Mukti menilai, kasus ini membuat publik menyoroti lemahnya integritas hakim dan aparat pengadilan lain dalam menegakkan hukum.
Menurut Mukti, hal tersebut tentu menjadi perhatian Komisi Yudisial yang bertugas mengawasi kinerja peradilan.
Oleh sebab itu, kata Mukti, KY mendukung adanya sinergitas dengan Mahkamah Agung (MA) untuk menelusuri kasus suap ini hingga tuntas.
Selain itu, Mukti juga berharap kolaborasi ini dapat membantu ke dua belah pihak membongkar adanya kasus suap lain di tubuh peradilan.
Sebelumnya, Eks Kabadiklat Kumdil Mahkamah Agung (MA) berinisial ZR ditetapkan sebagai tersangka oleh Kejaksaan Agung (Kejagung) pada Jumat (25/10).
ZR jadi tersangka dalam kasus dugaan suap dalam putusan tingkat kasasi terhadap Gregorius Ronald Tannur, terdakwa kasus pembunuhan Dini Sera Afriyanti.
Direktur Penyidikan Jaksa Agung Muda Pidana Khusus Kejagung Abdul Qohar menjelaskan, pemufakatan jahat yang dilakukan ZR adalah melakukan suap bersama LR untuk memuluskan putusan kasasi pada tingkat MA.
“Yang bersangkutan diduga keras telah melakukan tindak pidana korupsi, yaitu melakukan pemufakatan jahat suap dan gratifikasi bersama dengan LR, pengacara Ronald Tannur,” kata Qohar dalam konferensi pers di Kejagung, Jakarta, Jumat (25/10).
Mahkamah Agung menangani kasasi terhadap Ronald Tannur dan telah mengabulkan permohonan kasasi penuntut umum dengan menjatuhkan hukuman pidana penjara selama lima tahun kepada Ronald.
Untuk kepentingan penyidikan, ZR ditahan di Rutan Kejagung selama 20 hari ke depan.

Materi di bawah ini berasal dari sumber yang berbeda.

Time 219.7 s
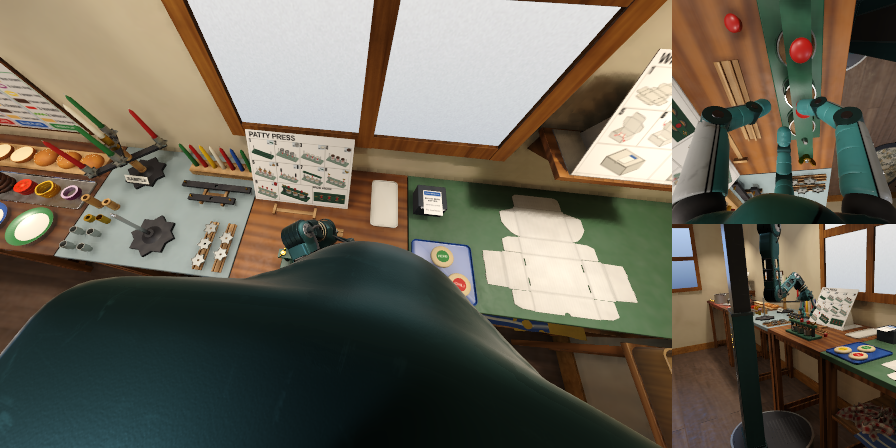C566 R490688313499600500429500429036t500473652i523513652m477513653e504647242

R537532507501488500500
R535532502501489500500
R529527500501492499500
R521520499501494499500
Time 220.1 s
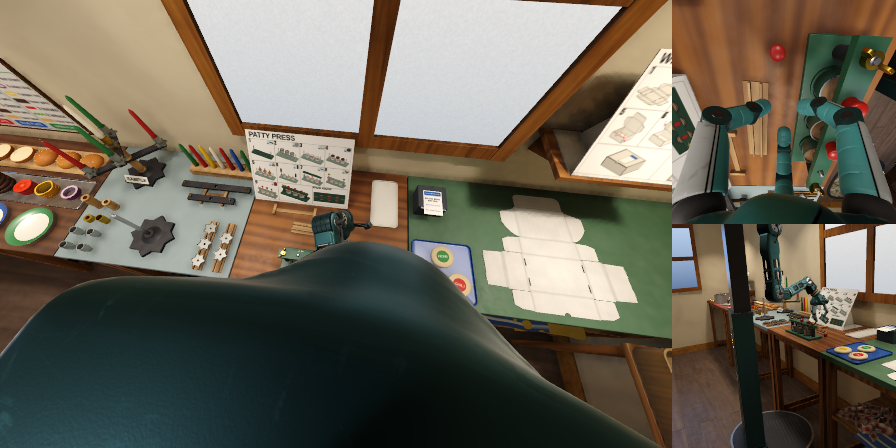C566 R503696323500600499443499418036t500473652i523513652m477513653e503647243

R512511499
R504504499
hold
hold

Sementara LR tidak ditahan karena sudah menjalani penahanan berdasarkan kasus dugaan suap pada tiga hakim Pengadilan Negeri Surabaya yang memvonis bebas Ronald Tannur.
Qohar menjelaskan, pengungkapan kasus ini berawal dari keterangan LR, pengacara Ronald Tannur itu mengaku meminta ZR agar mengupayakan hakim agung pada MA untuk menyatakan bahwa Ronald Tannur tidak bersalah pada putusan kasasinya.

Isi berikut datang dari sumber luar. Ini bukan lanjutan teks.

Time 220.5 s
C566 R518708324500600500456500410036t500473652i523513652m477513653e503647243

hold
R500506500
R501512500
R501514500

“LR menyampaikan kepada ZR akan menyiapkan uang atau dana sebesar Rp 5 miliar untuk hakim agung dan untuk ZR diberikan fee (upah) sejumlah Rp 1 miliar atas jasanya,” terang Qohar.
Kemudian, pada Oktober 2024, LR memberikan uang Rp 5 miliar kepada ZR dengan catatan bahwa uang tersebut diperuntukkan Hakim Agung berinisial S, A, dan S yang menangani perkara kasasi Ronald Tannur.

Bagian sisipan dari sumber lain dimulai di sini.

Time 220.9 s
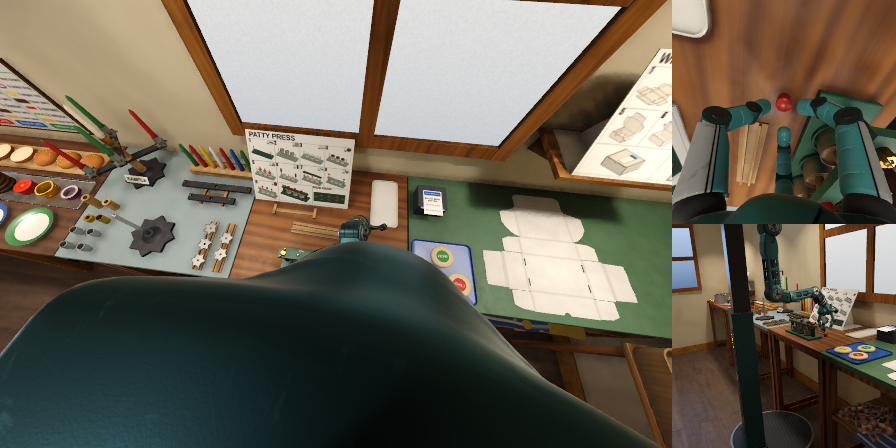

Selanjutnya ZR ditangkap di sebuah hotel di Bali pada Kamis (24/10). Setelah dilakukan pemeriksaan dan menyita sejumlah barang bukti, pada Jumat ini, penyidik Jampidsus Kejagung menetapkan ZR sebagai tersangka pemufakatan jahat suap dan gratifikasi.
Selain itu, LR selaku pengacara Ronald Tannur juga menjadi tersangka pemufakatan jahat untuk melakukan suap.
Tersangka ZR disangkakan dengan Pasal 5 Ayat 1 juncto Pasal 15 jo Pasal 18 Undang-Undang Nomor 31 Tahun 1999 sebagaimana telah diubah dengan Undang-Undang Nomor 20 Tahun 2021 tentang Pemberantasan Tindak Pidana Korupsi.
ZR juga disangkakan Pasal 12B jo Pasal 18 Undang-Undang Nomor 31 Tahun 1999 sebagaimana telah diubah dengan Undang-Undang Nomor 20 Tahun 2021 tentang Pemberantasan Tindak Pidana Korupsi.
Untuk tersangka LR disangkakan dengan Pasal 5 Ayat 1 jo. Pasal 15 jo Pasal 18 Undang-Undang Nomor 31 Tahun 1999 sebagaimana telah diubah dengan Undang-Undang Nomor 20 Tahun 2021 tentang Pemberantasan Tindak Pidana Korupsi.